Si le bitcoin décolle sur la place boursière, l'éthereum est connue comme la cryptomonnaie de référence pour les ICO (Initial Coin Offering ou offre public de jetons) et arrive en deuxième position après le Bitcoin en termes de capitalisation boursière. L'AMF rappelle que l'investissement dans une offre au public de jetons comporte des "risques de perte partielle ou totale du capital investi". Aucune garantie n'est donnée quant à la liquidité des jetons au cours de l'offre, l'existence effective d'un marché secondaire permettant d'échanger ces jetons, ni même leur valeur en devise (Euro, Dollar, etc.).

" Si certaines entreprises peuvent investir dans le bitcoin dans le cadre de la diversification de leurs placements, cela reste un petit pourcentage de fonds à placer ", souligne le CEO de Galitt. Car, la cryptomonnaie comme le bitcoin est gérée de manière décentralisée. Son cours est volatil et sa valorisation est en fonction de l'offre et de la demande. Une cryptomonnaie est une monnaie numérique qui circule librement sur internet, liée à un système de cryptage, et décentralisée, c'est-à-dire sans autorité de contrôle.

Stablecoins et monnaies digitales

A côté de ces cryptomonnaies au cours volatil, on trouve les stablecoins qui sont des cryptomonnaies dites stables. Elles sont conçues pour que la volatilité de leurs cours soit la plus faible possible. Elles peuvent pour cela être adossées à une monnaie fiduciaire, souvent le dollar. C'est le cas du leader Tether, du DAI ou plus récemment du lugh. Ainsi, le lugh est le premier actif numérique français adossé à l'euro lancé le 17 mars dernier par le groupe Casino, avec la Société Générale, Coinhouse, spécialisé de l'investissement en cryptoactifs et le cabinet d'audit PwC.

De leur côté, de nombreuses banques centrales mondiales expérimentent la possibilité de baser leurs propres monnaies fiduciaires sur le même modèle que les stablecoins. Ainsi, la Chine avec le crypto-yuan, la Suède avec l'e-krona ou la Corée du Sud avec le crypt-won réfléchissent au lancement d'une monnaie digitale.

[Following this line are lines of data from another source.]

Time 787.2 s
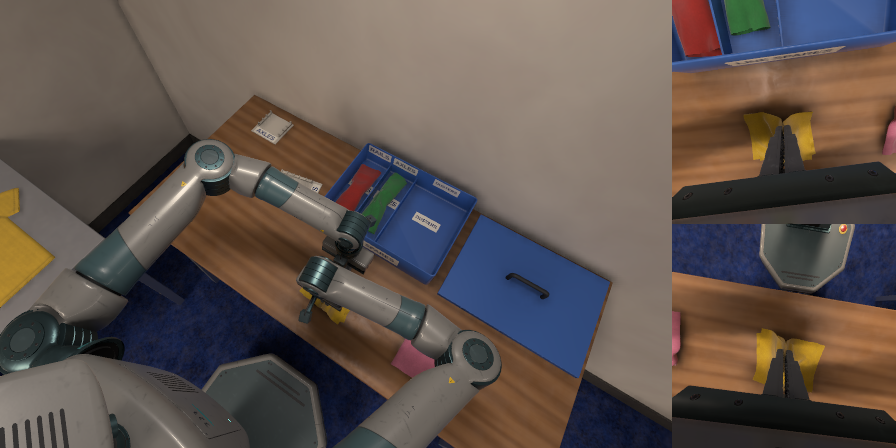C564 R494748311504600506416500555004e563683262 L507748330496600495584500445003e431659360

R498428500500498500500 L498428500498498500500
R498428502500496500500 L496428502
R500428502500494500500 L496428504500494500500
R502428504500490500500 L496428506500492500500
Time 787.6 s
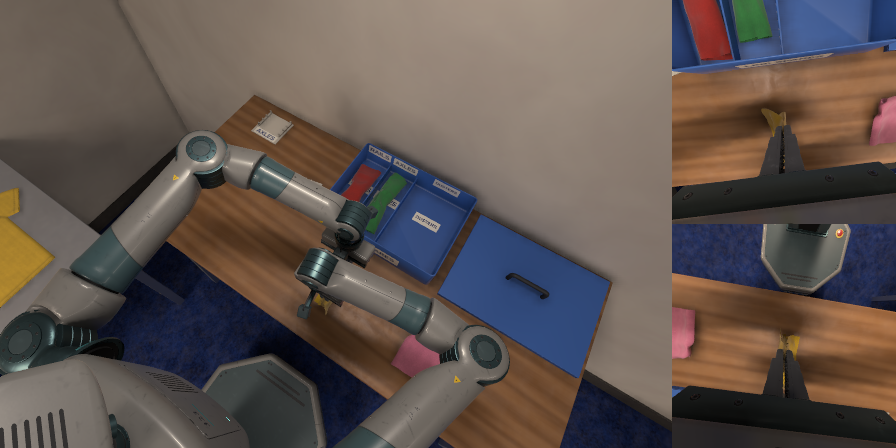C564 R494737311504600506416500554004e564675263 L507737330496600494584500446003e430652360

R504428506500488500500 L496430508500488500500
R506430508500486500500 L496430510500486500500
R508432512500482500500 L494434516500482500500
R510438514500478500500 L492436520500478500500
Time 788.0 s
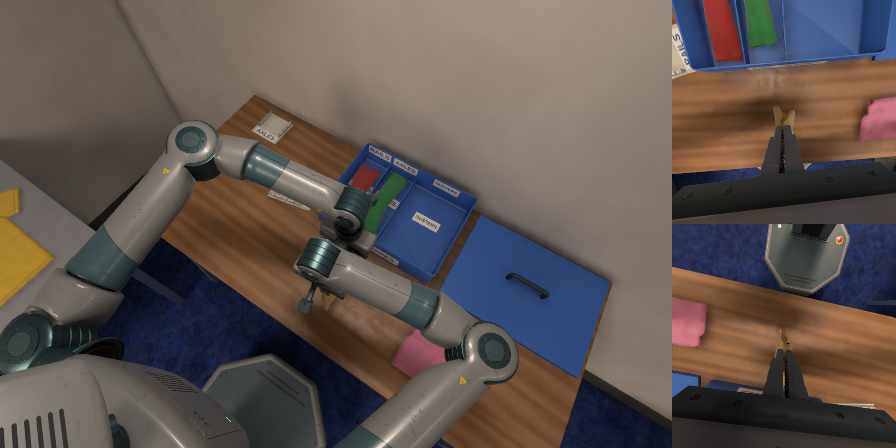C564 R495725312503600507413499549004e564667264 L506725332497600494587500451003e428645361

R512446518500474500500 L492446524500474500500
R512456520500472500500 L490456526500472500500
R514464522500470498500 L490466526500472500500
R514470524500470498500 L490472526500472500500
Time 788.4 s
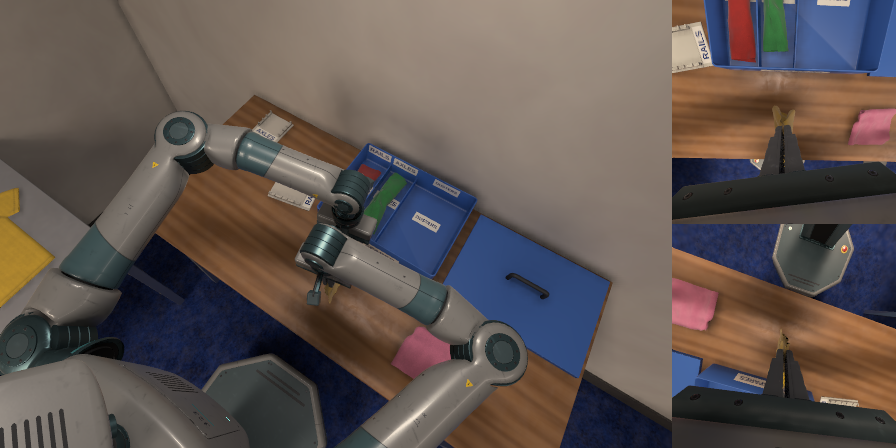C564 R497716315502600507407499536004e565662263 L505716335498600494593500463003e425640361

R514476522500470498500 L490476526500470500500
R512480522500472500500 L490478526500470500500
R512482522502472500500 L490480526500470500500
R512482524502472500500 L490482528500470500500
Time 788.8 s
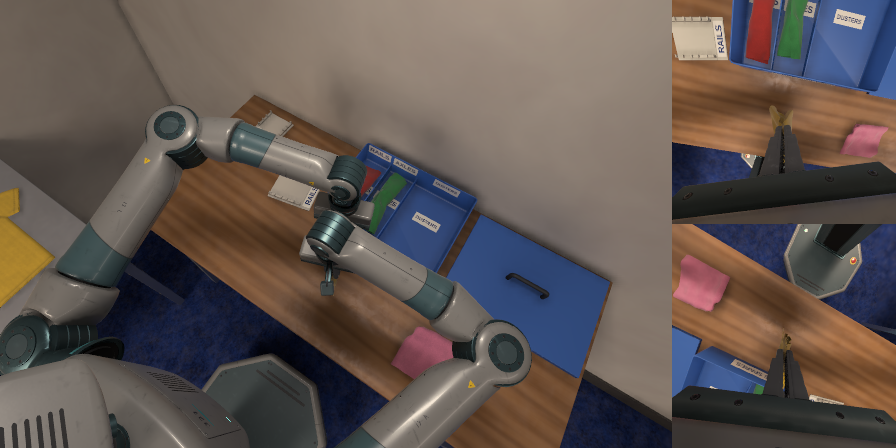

En octobre 2020, l'archipel des Bahamas a été ainsi le premier pays à déployer sa monnaie numérique de Banque centrale (ou Central bank digital currency (CBDC)) baptisée le " sand dollar ". De son côté, la Banque de France a lancé en mai 2020 un appel à candidature pour des expérimentations de monnaie digitale de banque centrale (MDBC) dans les règlements interbancaires.

Ces nombreuses initiatives ont notamment été déployées en réaction à l'annonce du géant Facebook qui avait annoncé le lancement de sa propre cryptomonnaie le diem (anciennement baptisé libra), comme une nouvelle monnaie universelle adossée à un panier de monnaies fiduciaires et qui permettrait d'échanger de la valeur avec les utilisateurs du réseau Facebook.

Si le sujet des cryptomonnaies est en plein effervescence, cela reste encore anecdotique sur les places financières. Ainsi, la Nouvelle-Zélande, devenu le premier pays à autoriser le paiement des salaires en bitcoins, le 1er septembre 2019 demeure très largement une exception.